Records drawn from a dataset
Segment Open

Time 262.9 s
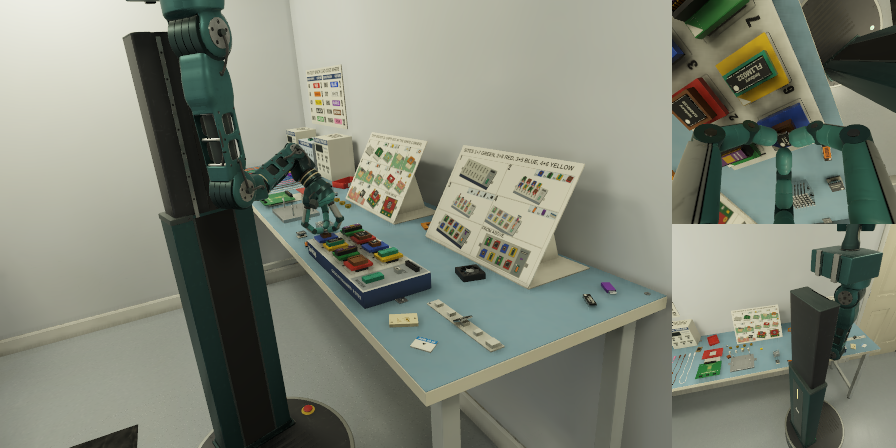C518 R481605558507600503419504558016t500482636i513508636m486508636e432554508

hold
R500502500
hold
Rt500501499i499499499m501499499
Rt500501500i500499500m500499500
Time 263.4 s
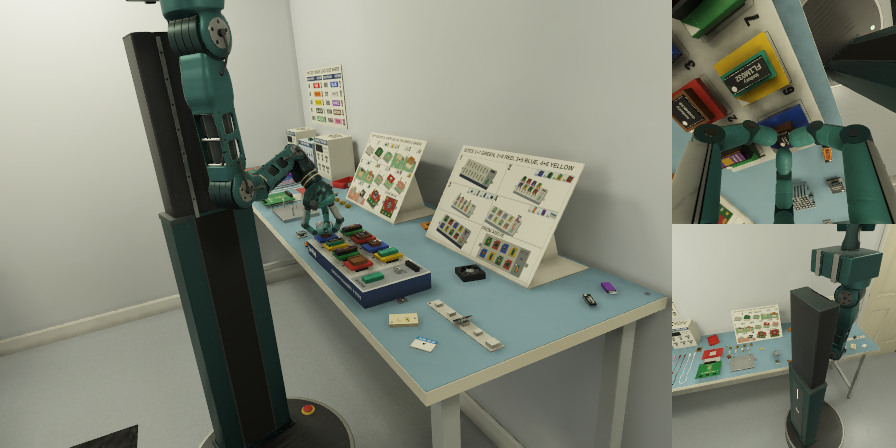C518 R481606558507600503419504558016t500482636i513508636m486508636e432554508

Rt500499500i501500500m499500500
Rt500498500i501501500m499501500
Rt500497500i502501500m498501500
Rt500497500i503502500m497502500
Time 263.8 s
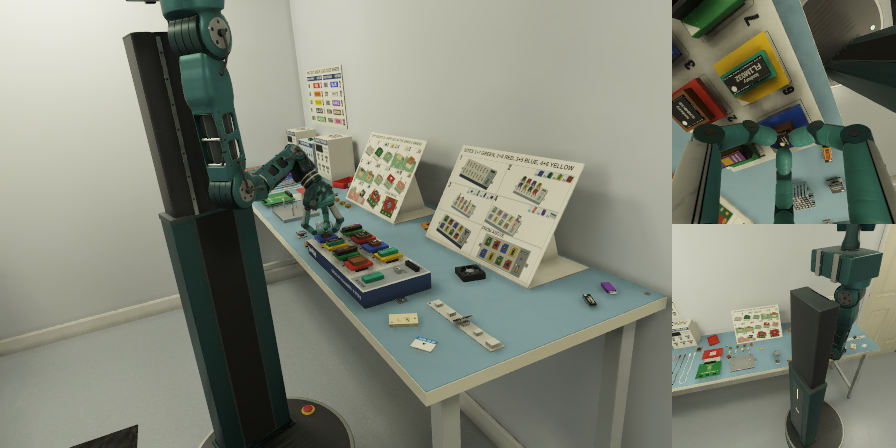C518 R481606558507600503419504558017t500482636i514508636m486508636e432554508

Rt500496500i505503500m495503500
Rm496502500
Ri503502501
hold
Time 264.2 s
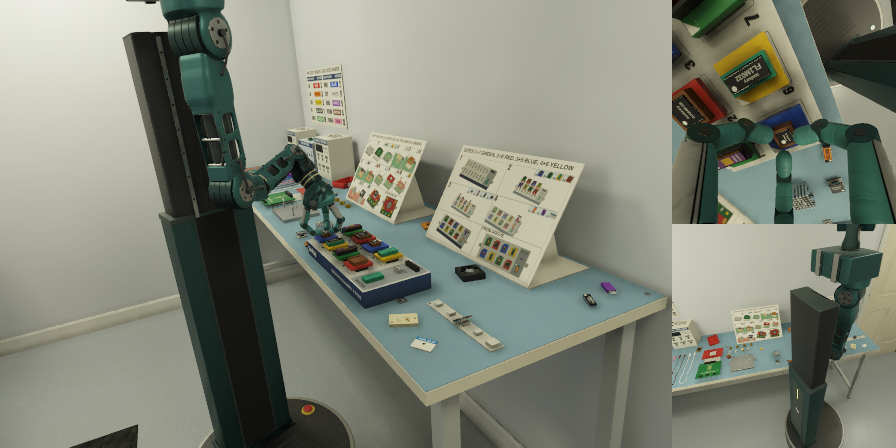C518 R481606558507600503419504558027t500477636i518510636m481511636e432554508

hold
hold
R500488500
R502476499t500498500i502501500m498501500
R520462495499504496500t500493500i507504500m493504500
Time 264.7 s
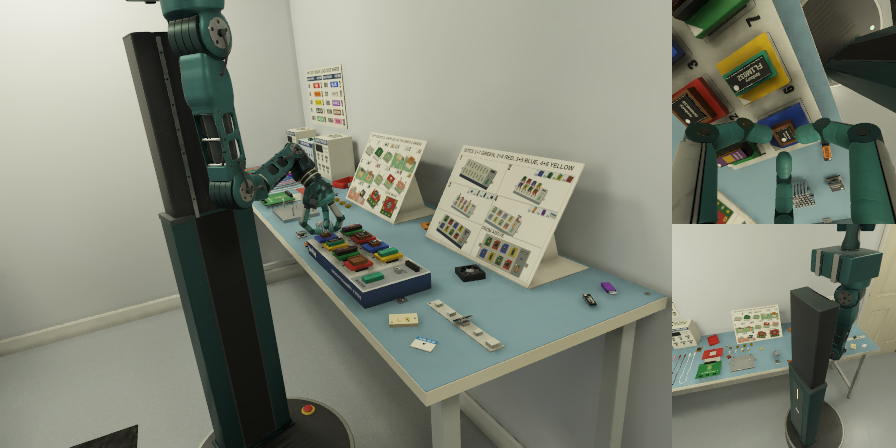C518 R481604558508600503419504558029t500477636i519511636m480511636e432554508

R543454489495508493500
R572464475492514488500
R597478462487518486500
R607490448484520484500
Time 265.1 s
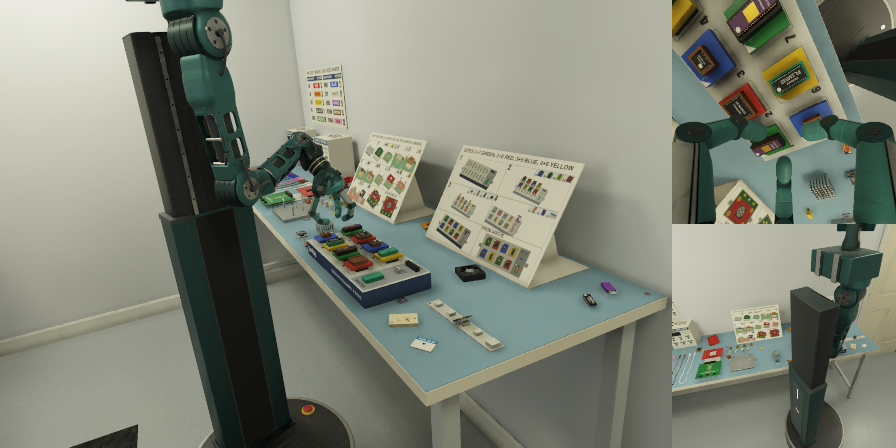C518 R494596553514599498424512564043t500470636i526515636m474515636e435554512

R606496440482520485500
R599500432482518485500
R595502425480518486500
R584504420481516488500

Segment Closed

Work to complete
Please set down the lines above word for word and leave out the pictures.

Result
Time 262.9 s
C518 R481605558507600503419504558016t500482636i513508636m486508636e432554508

hold
R500502500
hold
Rt500501499i499499499m501499499
Rt500501500i500499500m500499500
Time 263.4 s
C518 R481606558507600503419504558016t500482636i513508636m486508636e432554508

Rt500499500i501500500m499500500
Rt500498500i501501500m499501500
Rt500497500i502501500m498501500
Rt500497500i503502500m497502500
Time 263.8 s
C518 R481606558507600503419504558017t500482636i514508636m486508636e432554508

Rt500496500i505503500m495503500
Rm496502500
Ri503502501
hold
Time 264.2 s
C518 R481606558507600503419504558027t500477636i518510636m481511636e432554508

hold
hold
R500488500
R502476499t500498500i502501500m498501500
R520462495499504496500t500493500i507504500m493504500
Time 264.7 s
C518 R481604558508600503419504558029t500477636i519511636m480511636e432554508

R543454489495508493500
R572464475492514488500
R597478462487518486500
R607490448484520484500
Time 265.1 s
C518 R494596553514599498424512564043t500470636i526515636m474515636e435554512

R606496440482520485500
R599500432482518485500
R595502425480518486500
R584504420481516488500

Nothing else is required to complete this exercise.